Compute Thresholds Are Insufficient

Regulatory frameworks that use training compute (e.g., the EU AI Act's 1025 FLOP threshold) as the primary risk indicator assume a monotonic relationship between compute and risk. Our data suggests this assumption is incomplete: models well below the threshold can exhibit extreme vulnerability to specific attack classes, while models above it achieve near-zero ASR through safety investment, not scale alone.

Static Benchmarks Miss Temporal Evolution

A model that achieves 0% ASR against 2023-era attacks may still be highly vulnerable to 2025-era techniques. Current "snapshot" safety certifications test against a fixed set of known attacks at a point in time. Safety evaluations must be era-stratified to reveal which attack classes a model remains vulnerable to.

The Case for Mandatory Continuous Testing

Three empirical observations support mandatory Continuous Adversarial Regression Testing (CART): (1) models that resist older attack eras can still fail on newer ones; (2) small models that are "safe through incapability" can become unsafe with minor capability improvements; (3) inverse scaling creates moving targets where safety evaluated at one scale may not hold at another.

The Zombie Model Problem

Open-weight models cannot be patched or recalled once downloaded. If the medium-scale vulnerability pattern holds at larger sample sizes, widely deployed open-weight models represent a persistent adversarial risk that grows as new attack techniques are discovered.

Recommendations

For Regulators

  1. Supplement compute thresholds with capability-based adversarial evaluation.

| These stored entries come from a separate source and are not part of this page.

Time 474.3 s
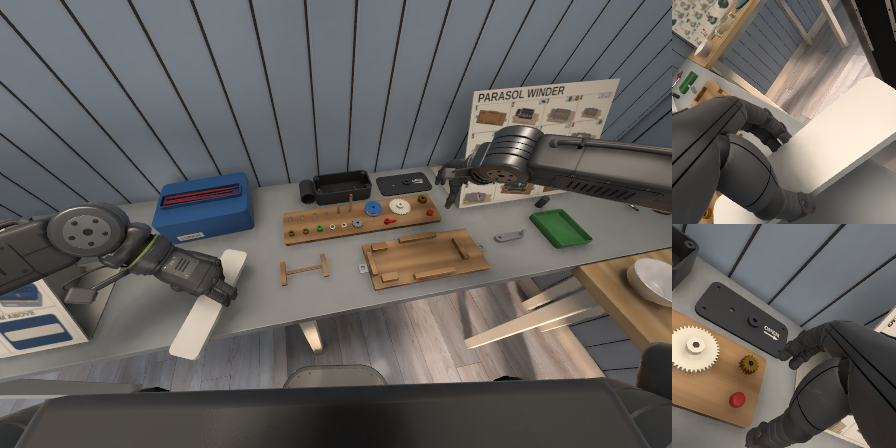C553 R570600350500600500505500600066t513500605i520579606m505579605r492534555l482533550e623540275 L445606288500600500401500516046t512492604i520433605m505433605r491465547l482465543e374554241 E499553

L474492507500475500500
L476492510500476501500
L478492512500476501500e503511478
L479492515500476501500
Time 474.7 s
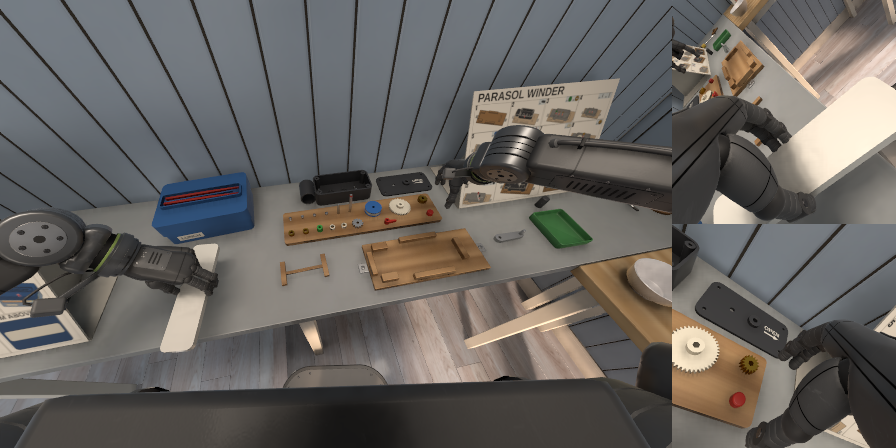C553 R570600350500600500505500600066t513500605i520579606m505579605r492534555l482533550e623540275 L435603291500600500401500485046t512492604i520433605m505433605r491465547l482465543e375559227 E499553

Require models in high-risk contexts be tested against era-stratified jailbreak batteries, not just current-generation attacks.
  2. Mandate era-stratified ASR reporting. Aggregate safety metrics mask era-specific vulnerabilities. Per-era breakdowns reveal which attack classes a model remains exposed to.
  3. Establish CART requirements for high-risk deployments. Require quarterly adversarial regression testing with retro-holdout sets maintained by an independent body.

For Model Developers

  1. Invest in semantic-level safety. The decode-then-refuse pattern is more robust than API-level pattern matching or incapability-based safety. Safety alignment that operates at the level of understanding intent generalizes better across attack eras.
  2. Treat reasoning architecture as a distinct risk factor. Reasoning models require safety evaluations beyond those applied to standard instruction-following models.

For Deployers

Do not assume that model scale implies safety. Deployment risk assessments should be based on empirical adversarial testing against current attack taxonomies, not model size.

Limitations

Research Context

This brief presents pattern-level findings from the Failure-First adversarial AI safety research project. It does not contain operational attack instructions. All findings are published to advance the collective understanding of AI safety evaluation.